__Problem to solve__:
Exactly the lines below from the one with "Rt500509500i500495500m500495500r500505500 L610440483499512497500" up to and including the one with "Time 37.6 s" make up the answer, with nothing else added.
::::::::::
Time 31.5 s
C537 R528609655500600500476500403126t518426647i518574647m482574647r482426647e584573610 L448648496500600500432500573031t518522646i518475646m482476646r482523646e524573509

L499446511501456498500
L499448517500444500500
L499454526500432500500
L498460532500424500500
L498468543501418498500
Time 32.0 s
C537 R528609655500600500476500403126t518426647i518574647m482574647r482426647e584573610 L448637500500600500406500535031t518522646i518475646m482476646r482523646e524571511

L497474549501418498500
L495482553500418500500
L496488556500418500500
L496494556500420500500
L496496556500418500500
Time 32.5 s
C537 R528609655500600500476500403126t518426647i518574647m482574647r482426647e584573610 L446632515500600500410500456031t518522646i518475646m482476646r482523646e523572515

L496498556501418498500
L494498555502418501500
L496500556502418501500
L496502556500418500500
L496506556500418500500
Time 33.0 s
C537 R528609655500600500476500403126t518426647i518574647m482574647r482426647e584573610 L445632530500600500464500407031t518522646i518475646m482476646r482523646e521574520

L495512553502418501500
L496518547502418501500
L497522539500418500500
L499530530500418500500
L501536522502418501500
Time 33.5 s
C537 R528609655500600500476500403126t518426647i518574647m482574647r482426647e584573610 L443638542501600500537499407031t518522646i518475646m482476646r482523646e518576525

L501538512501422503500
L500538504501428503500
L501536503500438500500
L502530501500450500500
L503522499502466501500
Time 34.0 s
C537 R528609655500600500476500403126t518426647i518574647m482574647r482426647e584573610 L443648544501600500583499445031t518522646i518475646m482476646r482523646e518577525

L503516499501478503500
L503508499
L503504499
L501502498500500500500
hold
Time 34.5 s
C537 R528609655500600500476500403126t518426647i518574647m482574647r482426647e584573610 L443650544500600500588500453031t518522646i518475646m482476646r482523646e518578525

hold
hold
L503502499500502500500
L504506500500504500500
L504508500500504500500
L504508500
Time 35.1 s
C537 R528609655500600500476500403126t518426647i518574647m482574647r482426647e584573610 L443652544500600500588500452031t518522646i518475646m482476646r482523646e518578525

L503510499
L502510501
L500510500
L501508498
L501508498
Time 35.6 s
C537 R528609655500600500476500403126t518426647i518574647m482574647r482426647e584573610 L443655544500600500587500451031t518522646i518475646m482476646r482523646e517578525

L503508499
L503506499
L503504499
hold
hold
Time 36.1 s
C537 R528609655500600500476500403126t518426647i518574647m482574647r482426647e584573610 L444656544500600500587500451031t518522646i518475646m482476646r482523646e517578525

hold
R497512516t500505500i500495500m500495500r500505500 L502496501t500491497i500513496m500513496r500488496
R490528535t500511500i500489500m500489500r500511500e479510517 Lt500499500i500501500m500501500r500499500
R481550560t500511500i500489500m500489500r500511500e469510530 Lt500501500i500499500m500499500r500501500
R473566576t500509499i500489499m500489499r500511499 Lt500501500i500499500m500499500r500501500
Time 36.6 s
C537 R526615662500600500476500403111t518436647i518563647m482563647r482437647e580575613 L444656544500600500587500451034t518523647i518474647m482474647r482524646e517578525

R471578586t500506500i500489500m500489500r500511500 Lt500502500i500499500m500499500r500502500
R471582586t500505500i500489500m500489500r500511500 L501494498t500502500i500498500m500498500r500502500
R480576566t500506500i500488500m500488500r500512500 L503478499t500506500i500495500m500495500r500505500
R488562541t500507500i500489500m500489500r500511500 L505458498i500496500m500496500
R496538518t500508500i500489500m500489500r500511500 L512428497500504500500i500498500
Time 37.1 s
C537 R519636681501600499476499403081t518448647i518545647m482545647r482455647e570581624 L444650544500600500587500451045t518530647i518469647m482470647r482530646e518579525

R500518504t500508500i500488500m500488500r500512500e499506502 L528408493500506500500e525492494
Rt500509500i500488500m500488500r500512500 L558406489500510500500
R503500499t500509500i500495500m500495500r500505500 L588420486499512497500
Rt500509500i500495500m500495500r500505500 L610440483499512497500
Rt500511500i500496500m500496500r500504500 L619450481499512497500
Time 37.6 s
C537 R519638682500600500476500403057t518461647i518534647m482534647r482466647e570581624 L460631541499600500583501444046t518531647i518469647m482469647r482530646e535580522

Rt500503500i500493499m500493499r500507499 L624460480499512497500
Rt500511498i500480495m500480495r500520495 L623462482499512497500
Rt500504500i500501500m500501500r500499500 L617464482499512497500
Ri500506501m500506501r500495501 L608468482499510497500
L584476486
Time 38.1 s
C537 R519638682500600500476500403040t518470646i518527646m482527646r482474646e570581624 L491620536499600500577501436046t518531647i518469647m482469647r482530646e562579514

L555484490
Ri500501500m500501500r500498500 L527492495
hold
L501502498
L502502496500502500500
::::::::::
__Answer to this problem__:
Rt500509500i500495500m500495500r500505500 L610440483499512497500
Rt500511500i500496500m500496500r500504500 L619450481499512497500
Time 37.6 s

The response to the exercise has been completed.